Department of Orthopaedics and Trauma, The Royal Infirmary of Edinburgh, Little France, Edinburgh, EH16 4SA, UK,
Knee Surg Sports Traumatol Arthrosc. 2013 Nov;21(11):2638-46. doi: 10.1007/s00167-013-2523-y. Epub 2013 May 14.
We hypothesise that patients with a worse post-operative generic physical health, and those with a subclinical improvement, will have a greater rate of dissatisfaction with their total knee arthroplasty (TKA) despite improvement in their knee function.
Prospectively complied data for 2,330 primary TKA were used. Patient demographics, comorbidity, and pre- and post-operative (1 year) Oxford knee scores (OKS) and Short Form (SF-) 12 scores were collected. Patient satisfaction was also assessed 1 year post-operatively. The satisfaction rate of patients with a poor post-operative SF-12 physical component summary (PCS score) (≤40 points) and those with a subclinical improvement (<4 points) in the score were compared to those with a score of more than 40 and a clinically significant improvement, respectively.

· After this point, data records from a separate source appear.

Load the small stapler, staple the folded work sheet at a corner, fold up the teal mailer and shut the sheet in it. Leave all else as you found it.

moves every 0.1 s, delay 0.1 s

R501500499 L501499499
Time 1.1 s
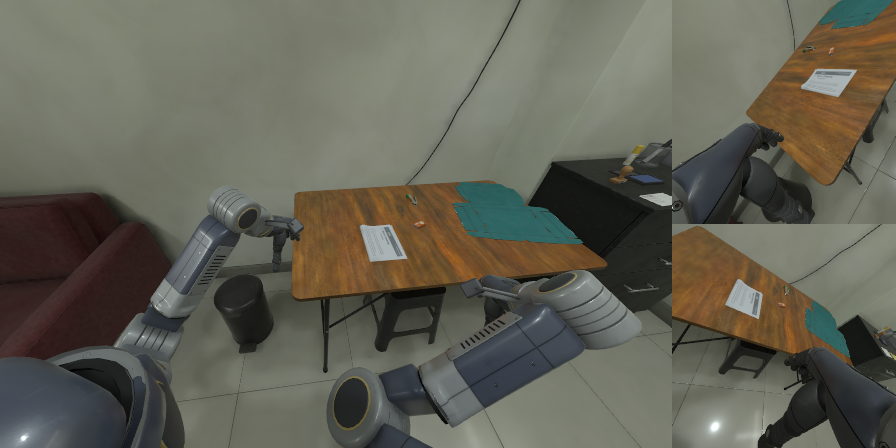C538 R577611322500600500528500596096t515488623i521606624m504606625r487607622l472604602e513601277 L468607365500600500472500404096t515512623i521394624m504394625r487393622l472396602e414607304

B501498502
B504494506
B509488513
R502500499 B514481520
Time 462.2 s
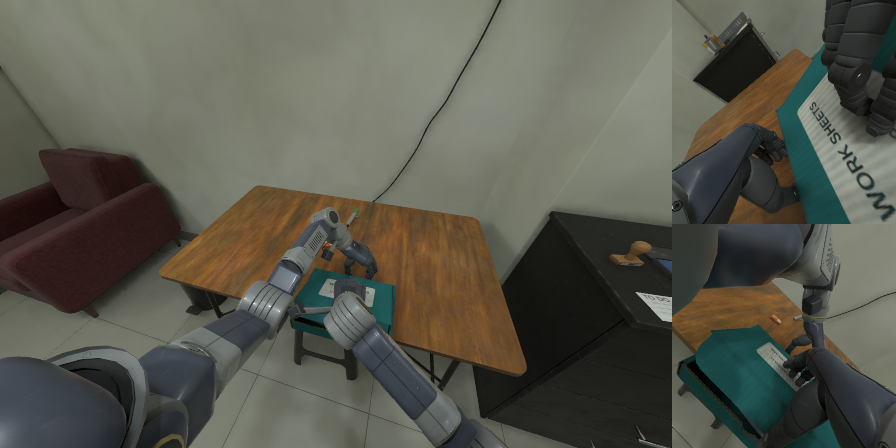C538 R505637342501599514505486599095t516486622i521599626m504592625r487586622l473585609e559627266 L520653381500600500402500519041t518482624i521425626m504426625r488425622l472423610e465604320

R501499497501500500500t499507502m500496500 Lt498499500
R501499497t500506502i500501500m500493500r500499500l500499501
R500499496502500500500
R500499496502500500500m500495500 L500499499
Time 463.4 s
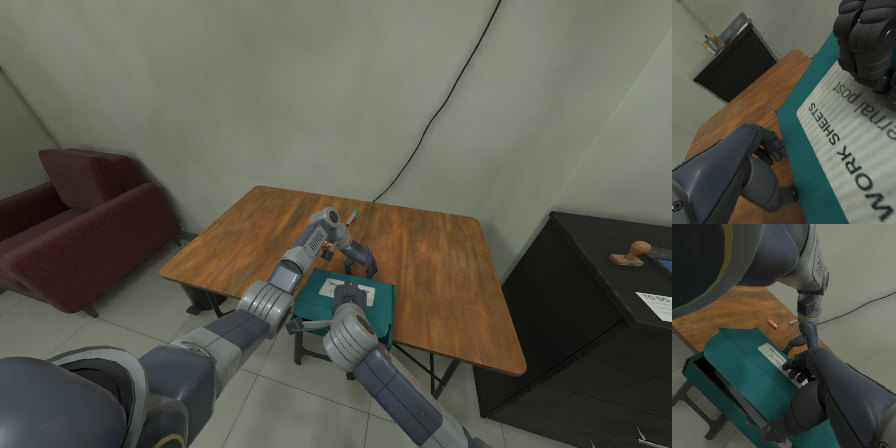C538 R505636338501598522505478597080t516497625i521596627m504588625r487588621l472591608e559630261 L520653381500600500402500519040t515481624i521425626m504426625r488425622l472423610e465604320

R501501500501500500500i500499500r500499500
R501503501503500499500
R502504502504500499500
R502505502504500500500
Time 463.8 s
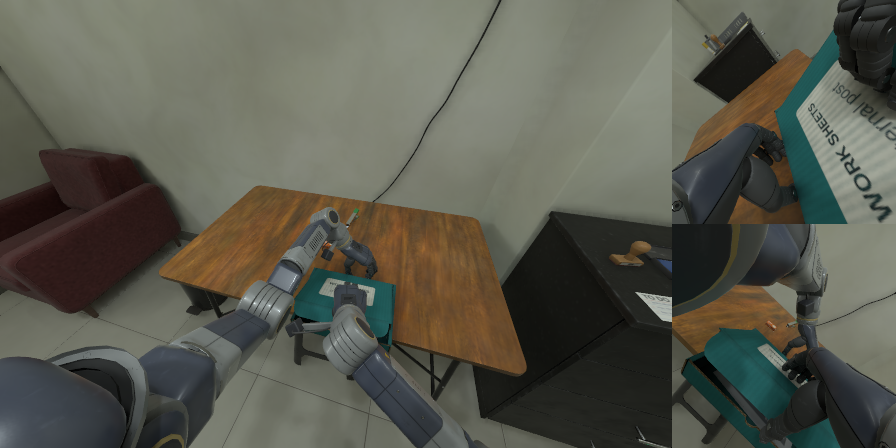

More than half of the patients (n = 1,220) had a poor post-operative SF-12 PCS, and a third (n = 722) had a subclinical improvement in their general physical health after TKA. These patients were more likely to be older in age, suffer with concomitant back pain, and pain in other joints, and have a significantly worse pre-operative mental well-being score (SF-12) and OKS (all p < 0.04 on regression analysis). Both groups had a clinically significant improvement in their OKS post-operatively (p < 0.001), but it was 10 and 8 points less, respectively, than those patients with a SF-12 PCS of more than 40, and a clinical significant improvement in their PCS score (p < 0.001). Logistic regression analysis demonstrated that patients who had a poor post-operative SF-12 PCS (odds ratio 7.9, p < 0.001) and those with a subclinical improvement in their general physical health (odds ratio 5.1, p < 0.001) after TKA were significantly less likely to be satisfied.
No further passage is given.